If there's one notable element in the transition to online that benefited the event as a whole, it allows for a far greater and broader selection of runners from across the world that could participate in the event without having to deal with the time and cost to travel to the event physically, especially if the runner was based outside of the U.S. In short, it's a degree of accessibility that wasn't there in the marathons before SGDQ 2020 Online and it made me wonder if this aspect could be preserved for when the live marathons return, involving a combination of both live runs and online runs. The former would still be the main focus, including the single camera showing the runner playing the current game, the couch behind them, and the audience watching and reacting to the action unfolding on the projector screens not shown on the camera.
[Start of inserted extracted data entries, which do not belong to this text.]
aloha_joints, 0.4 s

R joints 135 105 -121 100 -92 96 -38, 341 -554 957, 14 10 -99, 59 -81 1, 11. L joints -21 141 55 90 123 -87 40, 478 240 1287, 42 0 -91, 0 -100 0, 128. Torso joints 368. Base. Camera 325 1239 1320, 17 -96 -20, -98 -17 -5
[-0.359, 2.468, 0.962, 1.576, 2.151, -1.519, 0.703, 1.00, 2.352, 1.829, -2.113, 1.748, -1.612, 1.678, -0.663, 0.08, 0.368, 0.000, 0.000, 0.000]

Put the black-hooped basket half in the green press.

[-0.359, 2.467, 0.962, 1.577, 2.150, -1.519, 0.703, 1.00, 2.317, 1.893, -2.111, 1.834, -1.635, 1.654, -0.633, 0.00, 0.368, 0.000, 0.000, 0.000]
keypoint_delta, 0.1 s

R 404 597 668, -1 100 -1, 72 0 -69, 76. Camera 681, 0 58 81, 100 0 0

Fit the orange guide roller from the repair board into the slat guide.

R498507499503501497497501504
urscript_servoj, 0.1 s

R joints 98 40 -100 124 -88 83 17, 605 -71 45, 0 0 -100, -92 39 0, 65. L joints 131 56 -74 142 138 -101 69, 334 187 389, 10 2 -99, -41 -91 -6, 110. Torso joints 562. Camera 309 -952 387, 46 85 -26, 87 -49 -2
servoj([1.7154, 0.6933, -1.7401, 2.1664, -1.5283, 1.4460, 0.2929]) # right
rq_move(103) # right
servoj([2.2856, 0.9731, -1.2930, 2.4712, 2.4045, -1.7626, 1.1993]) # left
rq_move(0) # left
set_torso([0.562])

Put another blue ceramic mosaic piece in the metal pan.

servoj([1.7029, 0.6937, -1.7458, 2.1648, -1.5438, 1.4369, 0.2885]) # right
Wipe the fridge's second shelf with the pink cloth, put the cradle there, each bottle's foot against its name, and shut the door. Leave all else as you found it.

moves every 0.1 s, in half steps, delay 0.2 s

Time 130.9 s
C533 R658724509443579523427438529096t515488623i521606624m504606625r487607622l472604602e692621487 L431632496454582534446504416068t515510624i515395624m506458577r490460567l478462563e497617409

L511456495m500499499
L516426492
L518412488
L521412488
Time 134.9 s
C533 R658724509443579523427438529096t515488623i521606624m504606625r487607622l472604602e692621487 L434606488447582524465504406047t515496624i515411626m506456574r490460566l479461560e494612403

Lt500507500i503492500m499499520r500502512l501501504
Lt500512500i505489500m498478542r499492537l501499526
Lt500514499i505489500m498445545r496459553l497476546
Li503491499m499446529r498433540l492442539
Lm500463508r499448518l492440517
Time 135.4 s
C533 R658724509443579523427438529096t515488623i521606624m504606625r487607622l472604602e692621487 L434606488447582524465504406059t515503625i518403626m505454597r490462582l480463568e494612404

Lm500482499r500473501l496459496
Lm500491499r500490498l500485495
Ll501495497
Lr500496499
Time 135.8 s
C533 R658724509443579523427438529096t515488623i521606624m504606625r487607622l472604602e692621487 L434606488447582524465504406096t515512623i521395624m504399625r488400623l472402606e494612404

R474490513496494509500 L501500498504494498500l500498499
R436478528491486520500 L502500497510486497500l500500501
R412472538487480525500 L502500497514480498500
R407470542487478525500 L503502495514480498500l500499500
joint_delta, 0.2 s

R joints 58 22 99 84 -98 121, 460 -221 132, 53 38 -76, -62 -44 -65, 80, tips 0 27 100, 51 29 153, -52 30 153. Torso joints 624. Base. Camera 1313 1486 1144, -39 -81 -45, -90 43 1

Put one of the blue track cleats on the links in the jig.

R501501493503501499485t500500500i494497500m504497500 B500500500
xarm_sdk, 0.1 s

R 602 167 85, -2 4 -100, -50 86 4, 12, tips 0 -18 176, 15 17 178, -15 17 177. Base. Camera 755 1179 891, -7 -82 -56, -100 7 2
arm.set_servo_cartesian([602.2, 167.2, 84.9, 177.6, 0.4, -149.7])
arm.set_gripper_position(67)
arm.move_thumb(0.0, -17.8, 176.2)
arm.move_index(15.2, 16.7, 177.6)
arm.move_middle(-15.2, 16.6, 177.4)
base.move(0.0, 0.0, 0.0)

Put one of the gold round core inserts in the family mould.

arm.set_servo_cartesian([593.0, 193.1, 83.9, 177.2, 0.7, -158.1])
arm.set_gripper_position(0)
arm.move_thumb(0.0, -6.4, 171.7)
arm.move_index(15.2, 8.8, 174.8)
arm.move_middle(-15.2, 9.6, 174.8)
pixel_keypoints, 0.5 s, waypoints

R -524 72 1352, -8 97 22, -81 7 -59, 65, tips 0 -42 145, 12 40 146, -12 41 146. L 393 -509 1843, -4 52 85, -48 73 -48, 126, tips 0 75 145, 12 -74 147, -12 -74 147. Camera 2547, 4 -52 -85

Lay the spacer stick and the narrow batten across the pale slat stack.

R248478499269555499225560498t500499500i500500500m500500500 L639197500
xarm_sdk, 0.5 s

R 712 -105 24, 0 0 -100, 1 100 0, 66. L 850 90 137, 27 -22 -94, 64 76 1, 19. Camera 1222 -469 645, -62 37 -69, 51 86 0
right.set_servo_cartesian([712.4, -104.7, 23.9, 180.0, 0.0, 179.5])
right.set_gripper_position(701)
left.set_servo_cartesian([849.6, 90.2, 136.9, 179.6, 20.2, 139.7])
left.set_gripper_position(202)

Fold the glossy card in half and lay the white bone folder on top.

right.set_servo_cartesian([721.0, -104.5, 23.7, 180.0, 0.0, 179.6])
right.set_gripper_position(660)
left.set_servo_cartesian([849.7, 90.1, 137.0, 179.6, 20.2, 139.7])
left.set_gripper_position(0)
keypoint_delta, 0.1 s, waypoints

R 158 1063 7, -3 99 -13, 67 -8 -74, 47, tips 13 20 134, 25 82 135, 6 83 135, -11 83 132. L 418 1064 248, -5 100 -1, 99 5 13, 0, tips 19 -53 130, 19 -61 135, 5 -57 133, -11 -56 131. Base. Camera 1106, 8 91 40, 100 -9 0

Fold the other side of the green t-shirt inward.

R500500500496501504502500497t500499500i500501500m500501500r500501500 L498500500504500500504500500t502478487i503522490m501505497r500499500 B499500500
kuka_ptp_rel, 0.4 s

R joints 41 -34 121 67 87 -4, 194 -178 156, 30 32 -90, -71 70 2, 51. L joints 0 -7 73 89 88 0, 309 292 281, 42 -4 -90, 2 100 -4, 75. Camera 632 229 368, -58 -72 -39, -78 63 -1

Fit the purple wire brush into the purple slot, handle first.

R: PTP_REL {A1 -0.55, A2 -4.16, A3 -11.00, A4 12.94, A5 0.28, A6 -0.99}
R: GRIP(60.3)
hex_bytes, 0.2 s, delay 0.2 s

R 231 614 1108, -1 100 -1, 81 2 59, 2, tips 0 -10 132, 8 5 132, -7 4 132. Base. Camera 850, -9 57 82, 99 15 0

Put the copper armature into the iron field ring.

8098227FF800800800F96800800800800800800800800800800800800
Online runs, on the other hand, would continue the format used by the three online marathons but would swap out the runner's webcam for a shot of the crowd like what's used in live runs, only in this case the runner's webcam would be positioned in the corner of the view. Alternate views would be needed for runs involving multiple runners but at its core it would be a format friendly for both live runs and online runs.
For real though, the marathon was nuts. Day 1 was strong right out of the gate and I think it was the best Day 1 of the online era of marathons, Days 2 and 3 had some solid runs, Day 4 was swallowed up mostly by a run of Golden Sun: the Lost Age that remained a fun watch all the way through and has its fair share of great runs before and after it, and it only got better in the final three days. Day 5 brought the chaos that was the Silly Games Done Quick block, the Sonic block, two runs focused on the DLC for Doom Eternal, and a Generation V Pokémon race. Day 6 was the sole TAS run of the marathon followed by two very, very hype rhythm game showcases (separated by a run of Breath of the Wild), and Day 7 was the unofficial, day-wide "Nintendo block" co-starring Super Meat Boy Forever (the game that got advertised again and again during the GDQ marathons for years) and two Souls games, concluding at the very end with Kingdom Hearts II. Of course not every run was a hit for me, considering some of the games I did see felt very samey (all the first-person games I noticed in the late hours throughout the marathon and the four hours of five Castlevania games in a row on Day 3). The Mega Man runs all being on separate days in lieu of a full block and two of them taking place in the early mornings instead of the usual late morning/early-to-mid afternoons used by major franchises was also a move that I didn't agree with either, though at least it was an improvement over SGDQ 2020's single Mega Man run.
At the end of the day it was nice being able to take the week off and enjoy some games and now I'll be trying to get back to my regular schedule and find the motivation I desperately need in these times.